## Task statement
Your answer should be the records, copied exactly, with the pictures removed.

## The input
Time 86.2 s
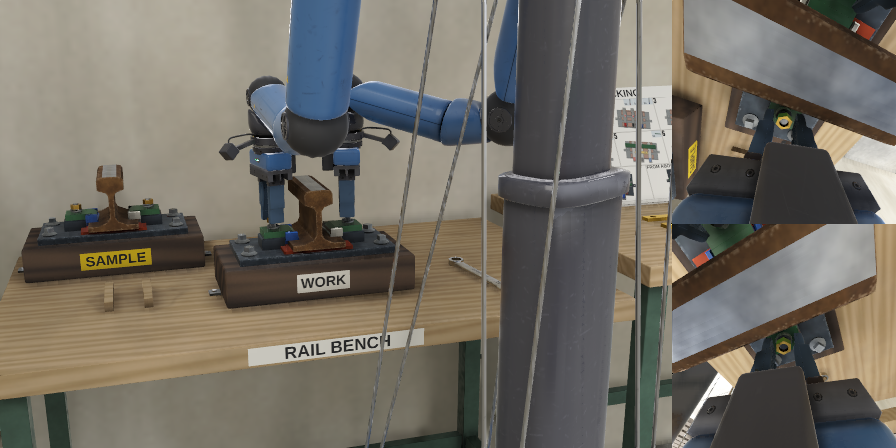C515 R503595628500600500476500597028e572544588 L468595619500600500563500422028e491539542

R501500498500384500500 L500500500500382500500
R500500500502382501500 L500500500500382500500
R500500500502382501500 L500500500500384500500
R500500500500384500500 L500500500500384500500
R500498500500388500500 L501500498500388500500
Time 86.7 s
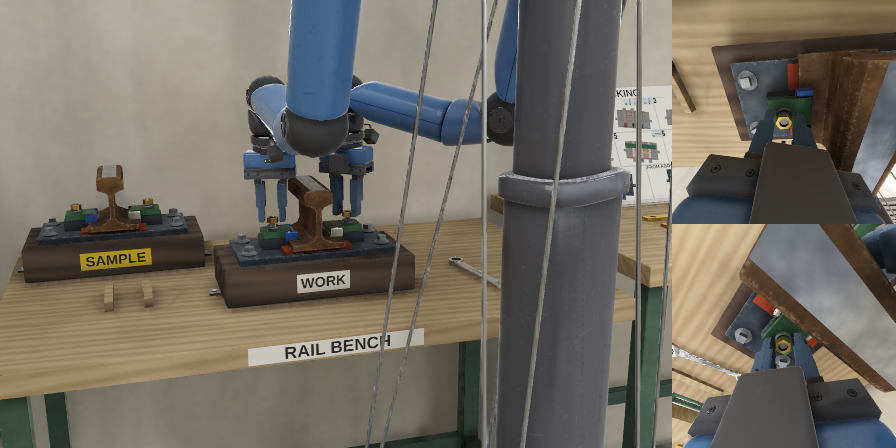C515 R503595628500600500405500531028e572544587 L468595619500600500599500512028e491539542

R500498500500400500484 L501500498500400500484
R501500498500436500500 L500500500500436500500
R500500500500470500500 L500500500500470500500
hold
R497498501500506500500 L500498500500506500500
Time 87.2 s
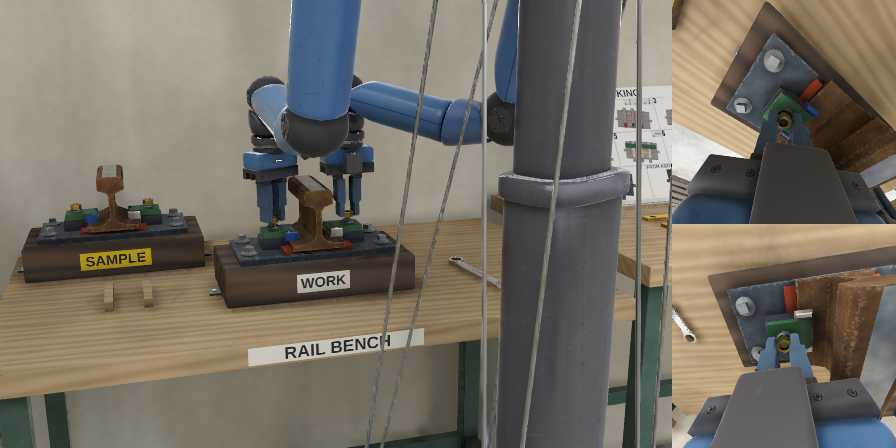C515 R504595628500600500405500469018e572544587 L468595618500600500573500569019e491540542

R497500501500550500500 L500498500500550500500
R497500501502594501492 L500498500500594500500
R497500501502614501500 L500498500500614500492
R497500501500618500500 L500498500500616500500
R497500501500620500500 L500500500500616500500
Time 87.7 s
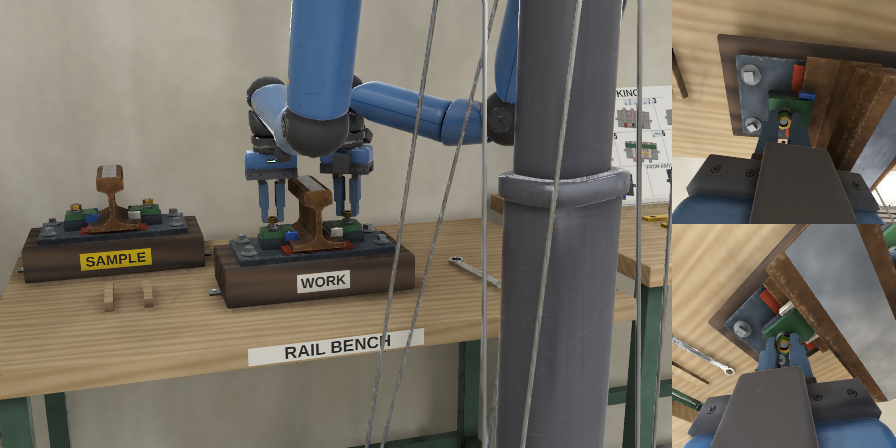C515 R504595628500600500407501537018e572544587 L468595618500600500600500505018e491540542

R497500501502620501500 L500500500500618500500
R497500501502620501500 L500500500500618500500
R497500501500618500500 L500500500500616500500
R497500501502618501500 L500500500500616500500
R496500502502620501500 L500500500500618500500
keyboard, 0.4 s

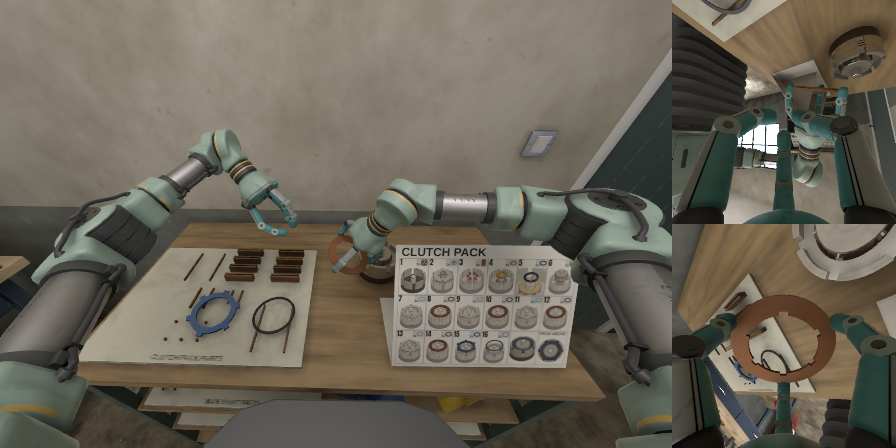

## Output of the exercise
Time 86.2 s
C515 R503595628500600500476500597028e572544588 L468595619500600500563500422028e491539542

R501500498500384500500 L500500500500382500500
R500500500502382501500 L500500500500382500500
R500500500502382501500 L500500500500384500500
R500500500500384500500 L500500500500384500500
R500498500500388500500 L501500498500388500500
Time 86.7 s
C515 R503595628500600500405500531028e572544587 L468595619500600500599500512028e491539542

R500498500500400500484 L501500498500400500484
R501500498500436500500 L500500500500436500500
R500500500500470500500 L500500500500470500500
hold
R497498501500506500500 L500498500500506500500
Time 87.2 s
C515 R504595628500600500405500469018e572544587 L468595618500600500573500569019e491540542

R497500501500550500500 L500498500500550500500
R497500501502594501492 L500498500500594500500
R497500501502614501500 L500498500500614500492
R497500501500618500500 L500498500500616500500
R497500501500620500500 L500500500500616500500
Time 87.7 s
C515 R504595628500600500407501537018e572544587 L468595618500600500600500505018e491540542

R497500501502620501500 L500500500500618500500
R497500501502620501500 L500500500500618500500
R497500501500618500500 L500500500500616500500
R497500501502618501500 L500500500500616500500
R496500502502620501500 L500500500500618500500
keyboard, 0.4 s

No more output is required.